9.28.2011

Movie Review: Dhobi Ghat


It's been a while since a movie made me miss India, but this one did.  In Kiran Rao's 2010 directorial debut, the lives of four people intersect across class and caste.  An artist, a photographer, a new housewife and a dhobiwalla, along with those close to them or those that serve them, come within each other's orbit in Mumbai for the space of a few months.  Arun (Aamir Khan) and Shai (Monica Dogra) are both artists obsessed with uncovering the beauty in the city and people around them.  The film's elegant cinematography is a perfect complement to their artistic processes.  Yet the film reveals a voyeurism inherent in both their personalities and their work.  Shai unhesitatingly pursues Munna (Prateik Babbar as perhaps the hunkiest dhobiwalla ever) to get access to the photography subjects she's interested in.  Arun unquestioningly makes the tapes he found in his new apartment, made by Yasmin Noor (Kriti Malhotra), the centerpiece of his art.  He watches and paints as Yasmin's story unfolds.


Munna and Shai
Yet it's Munna and Yasmin's stories that drive the film's narrative forward.  It is their lives, lived within the constraints of their roles and positions, that create the subject matter Arun and Shai are capturing.
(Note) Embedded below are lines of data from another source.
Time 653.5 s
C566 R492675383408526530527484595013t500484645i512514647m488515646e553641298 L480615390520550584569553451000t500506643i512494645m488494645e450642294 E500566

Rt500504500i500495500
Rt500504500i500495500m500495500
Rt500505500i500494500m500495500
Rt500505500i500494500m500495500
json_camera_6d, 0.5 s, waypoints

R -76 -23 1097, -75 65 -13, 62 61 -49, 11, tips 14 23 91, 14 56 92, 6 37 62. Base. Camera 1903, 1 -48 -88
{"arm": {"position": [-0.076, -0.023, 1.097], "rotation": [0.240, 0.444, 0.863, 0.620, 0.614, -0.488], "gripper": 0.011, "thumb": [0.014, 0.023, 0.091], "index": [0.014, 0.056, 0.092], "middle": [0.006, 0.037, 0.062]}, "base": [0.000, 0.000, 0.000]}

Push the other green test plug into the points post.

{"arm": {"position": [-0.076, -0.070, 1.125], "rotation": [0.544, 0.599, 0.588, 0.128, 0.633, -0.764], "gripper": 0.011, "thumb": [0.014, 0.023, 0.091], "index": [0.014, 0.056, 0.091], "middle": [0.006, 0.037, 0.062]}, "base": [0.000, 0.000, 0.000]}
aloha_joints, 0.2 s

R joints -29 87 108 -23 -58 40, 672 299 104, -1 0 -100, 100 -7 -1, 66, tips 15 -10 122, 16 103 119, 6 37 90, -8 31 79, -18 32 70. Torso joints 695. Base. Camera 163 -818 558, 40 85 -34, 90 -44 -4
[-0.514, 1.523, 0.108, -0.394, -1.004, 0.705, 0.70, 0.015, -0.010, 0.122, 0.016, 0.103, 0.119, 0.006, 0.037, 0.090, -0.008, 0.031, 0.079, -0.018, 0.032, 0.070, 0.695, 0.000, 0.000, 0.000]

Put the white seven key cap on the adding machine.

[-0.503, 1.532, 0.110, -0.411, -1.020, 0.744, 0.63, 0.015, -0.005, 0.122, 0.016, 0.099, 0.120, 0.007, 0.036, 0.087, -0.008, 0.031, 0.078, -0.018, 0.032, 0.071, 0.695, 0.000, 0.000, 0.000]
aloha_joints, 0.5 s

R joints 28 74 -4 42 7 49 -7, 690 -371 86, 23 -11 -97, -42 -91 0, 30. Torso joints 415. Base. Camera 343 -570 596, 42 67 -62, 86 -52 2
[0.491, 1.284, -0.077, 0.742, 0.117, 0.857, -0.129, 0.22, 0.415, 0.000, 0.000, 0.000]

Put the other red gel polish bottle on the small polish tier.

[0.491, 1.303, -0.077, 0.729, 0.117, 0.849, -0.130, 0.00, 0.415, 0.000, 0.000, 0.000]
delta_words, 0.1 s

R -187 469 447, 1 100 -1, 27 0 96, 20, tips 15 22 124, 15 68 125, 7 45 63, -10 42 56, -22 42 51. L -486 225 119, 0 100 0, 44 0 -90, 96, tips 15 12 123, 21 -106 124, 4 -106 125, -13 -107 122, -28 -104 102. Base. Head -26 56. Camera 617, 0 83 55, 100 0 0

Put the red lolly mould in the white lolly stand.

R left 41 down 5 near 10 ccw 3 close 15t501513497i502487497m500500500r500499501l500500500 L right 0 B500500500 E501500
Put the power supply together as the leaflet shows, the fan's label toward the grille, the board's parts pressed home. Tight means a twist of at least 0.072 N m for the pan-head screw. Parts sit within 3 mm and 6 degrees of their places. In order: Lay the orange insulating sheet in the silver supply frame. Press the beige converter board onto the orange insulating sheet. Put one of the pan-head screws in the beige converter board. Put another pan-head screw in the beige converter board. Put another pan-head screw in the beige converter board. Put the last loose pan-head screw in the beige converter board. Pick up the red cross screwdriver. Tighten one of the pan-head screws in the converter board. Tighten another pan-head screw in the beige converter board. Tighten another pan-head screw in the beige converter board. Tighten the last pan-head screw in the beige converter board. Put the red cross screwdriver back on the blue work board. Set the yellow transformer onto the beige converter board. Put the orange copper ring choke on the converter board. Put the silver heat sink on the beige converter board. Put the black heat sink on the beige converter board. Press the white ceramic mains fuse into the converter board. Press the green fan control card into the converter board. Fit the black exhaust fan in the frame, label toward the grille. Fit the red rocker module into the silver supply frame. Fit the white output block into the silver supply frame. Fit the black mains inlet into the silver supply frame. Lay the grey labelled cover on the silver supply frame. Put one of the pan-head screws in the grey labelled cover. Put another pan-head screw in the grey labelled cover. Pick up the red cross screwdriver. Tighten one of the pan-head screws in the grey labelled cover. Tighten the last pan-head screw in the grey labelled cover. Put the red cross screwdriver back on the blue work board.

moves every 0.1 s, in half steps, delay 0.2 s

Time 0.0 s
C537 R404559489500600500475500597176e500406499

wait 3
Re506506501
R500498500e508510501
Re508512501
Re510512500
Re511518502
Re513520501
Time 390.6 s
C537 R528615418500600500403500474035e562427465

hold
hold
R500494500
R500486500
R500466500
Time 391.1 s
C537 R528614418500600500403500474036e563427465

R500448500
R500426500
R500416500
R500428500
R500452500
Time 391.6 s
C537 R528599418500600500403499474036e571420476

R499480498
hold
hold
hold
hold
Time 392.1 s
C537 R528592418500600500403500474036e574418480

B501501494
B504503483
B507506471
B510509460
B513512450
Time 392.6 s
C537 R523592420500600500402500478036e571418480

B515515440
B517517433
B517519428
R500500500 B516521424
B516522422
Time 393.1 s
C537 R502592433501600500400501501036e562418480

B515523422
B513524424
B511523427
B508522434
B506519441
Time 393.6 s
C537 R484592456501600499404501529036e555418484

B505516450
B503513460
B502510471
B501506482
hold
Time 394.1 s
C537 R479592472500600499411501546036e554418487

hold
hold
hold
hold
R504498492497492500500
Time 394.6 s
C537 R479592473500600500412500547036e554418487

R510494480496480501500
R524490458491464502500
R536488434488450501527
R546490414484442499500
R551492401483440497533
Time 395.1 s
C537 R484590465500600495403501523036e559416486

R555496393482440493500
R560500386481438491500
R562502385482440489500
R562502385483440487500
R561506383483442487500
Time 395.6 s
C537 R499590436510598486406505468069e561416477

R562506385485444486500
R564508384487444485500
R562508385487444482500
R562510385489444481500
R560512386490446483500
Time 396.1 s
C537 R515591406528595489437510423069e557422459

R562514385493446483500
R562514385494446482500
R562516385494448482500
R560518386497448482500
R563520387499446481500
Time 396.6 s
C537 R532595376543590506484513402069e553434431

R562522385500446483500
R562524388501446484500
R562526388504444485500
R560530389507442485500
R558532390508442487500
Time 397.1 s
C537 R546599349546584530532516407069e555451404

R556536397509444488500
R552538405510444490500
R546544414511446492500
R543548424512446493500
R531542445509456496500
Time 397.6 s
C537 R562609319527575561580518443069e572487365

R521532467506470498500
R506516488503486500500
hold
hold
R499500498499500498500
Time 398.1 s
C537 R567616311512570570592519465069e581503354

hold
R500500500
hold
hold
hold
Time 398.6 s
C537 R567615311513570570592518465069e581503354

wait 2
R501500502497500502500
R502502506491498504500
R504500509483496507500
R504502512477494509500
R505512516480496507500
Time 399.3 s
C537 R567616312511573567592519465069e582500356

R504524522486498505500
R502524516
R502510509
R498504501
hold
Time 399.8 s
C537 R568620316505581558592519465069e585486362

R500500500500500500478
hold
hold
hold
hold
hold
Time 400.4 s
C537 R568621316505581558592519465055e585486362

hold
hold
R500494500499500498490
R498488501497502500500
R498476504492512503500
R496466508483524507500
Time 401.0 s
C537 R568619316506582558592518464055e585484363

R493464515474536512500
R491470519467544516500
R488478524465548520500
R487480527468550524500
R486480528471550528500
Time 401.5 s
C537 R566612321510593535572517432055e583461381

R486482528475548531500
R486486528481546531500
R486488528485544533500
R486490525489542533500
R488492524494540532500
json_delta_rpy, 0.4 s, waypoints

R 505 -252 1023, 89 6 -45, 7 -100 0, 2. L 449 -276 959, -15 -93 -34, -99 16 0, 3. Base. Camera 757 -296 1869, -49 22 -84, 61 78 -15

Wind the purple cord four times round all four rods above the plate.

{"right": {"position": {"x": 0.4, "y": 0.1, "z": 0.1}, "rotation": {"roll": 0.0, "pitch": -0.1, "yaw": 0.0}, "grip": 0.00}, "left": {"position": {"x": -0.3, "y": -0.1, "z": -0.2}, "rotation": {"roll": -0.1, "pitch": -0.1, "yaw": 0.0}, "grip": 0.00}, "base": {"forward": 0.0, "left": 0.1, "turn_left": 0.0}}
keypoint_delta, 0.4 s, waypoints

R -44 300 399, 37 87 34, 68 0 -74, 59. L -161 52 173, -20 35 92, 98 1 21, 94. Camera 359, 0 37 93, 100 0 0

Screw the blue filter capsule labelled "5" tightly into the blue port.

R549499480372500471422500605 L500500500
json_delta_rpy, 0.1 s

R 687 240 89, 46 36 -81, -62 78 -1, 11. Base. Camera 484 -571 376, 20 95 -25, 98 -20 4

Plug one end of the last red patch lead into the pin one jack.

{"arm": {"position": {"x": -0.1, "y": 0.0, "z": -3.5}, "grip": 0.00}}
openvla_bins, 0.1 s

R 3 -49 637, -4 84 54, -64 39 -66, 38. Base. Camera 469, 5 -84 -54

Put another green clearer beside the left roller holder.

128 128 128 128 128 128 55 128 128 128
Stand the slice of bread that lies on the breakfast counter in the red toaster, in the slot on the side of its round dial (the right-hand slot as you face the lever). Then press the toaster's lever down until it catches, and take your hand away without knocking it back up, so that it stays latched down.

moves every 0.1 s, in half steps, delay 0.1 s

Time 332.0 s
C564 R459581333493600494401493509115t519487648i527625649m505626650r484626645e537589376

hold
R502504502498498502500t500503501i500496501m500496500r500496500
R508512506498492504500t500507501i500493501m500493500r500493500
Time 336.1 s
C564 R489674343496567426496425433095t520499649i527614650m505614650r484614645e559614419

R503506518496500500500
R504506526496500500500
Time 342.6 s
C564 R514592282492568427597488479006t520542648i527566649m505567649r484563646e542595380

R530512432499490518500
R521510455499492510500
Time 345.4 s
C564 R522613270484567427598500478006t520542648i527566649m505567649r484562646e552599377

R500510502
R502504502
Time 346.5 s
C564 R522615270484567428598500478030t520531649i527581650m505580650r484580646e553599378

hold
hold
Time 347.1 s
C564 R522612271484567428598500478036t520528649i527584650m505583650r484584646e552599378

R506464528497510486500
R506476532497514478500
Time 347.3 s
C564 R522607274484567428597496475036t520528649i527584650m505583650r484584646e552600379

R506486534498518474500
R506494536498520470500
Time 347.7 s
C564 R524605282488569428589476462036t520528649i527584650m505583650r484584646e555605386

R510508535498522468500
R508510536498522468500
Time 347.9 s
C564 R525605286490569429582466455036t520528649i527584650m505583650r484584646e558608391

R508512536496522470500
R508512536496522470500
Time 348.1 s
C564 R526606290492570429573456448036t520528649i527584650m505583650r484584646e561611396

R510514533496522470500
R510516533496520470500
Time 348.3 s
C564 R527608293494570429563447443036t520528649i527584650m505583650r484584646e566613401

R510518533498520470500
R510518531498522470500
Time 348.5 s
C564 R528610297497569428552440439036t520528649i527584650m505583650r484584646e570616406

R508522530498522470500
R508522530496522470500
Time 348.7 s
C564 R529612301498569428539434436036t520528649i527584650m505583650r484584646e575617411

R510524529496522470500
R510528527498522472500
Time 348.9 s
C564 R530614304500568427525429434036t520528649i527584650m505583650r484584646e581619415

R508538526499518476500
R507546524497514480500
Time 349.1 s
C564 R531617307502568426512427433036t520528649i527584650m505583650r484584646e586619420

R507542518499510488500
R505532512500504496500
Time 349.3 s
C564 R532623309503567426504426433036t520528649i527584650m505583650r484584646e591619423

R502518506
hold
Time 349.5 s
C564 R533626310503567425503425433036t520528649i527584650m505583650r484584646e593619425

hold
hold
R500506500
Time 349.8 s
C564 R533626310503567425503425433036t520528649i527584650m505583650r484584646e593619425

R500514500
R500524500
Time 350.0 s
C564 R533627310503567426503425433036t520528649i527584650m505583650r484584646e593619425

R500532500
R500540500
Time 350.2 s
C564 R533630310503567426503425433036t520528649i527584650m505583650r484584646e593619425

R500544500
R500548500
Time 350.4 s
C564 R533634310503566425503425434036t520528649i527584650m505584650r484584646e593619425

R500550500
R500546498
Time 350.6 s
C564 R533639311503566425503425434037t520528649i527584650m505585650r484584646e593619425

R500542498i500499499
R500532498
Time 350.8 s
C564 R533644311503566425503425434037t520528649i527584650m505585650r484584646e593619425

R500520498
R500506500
Both Munna and Yasmin sense tantalizing opportunities and new freedoms before them, possibilities that might lift them beyond the places they were born and the expectations attached to them.  Yet both face the limits of reality in individual ways.  The last scene of the movie, with Munna weaving through Mumbai traffic on foot (I won't reveal why), is a true revelation of a romantic Bollywood hero.  Yet I'm left with the question of what's more real:  the artist who recognizes and records the reality, making it accessible and approachable to others, or the people who live the ordinary lives of millions, creating their subject matter.


A beautiful, symmetrical, and touching view of four lonely individuals looking for human connection and meaning in Mumbai.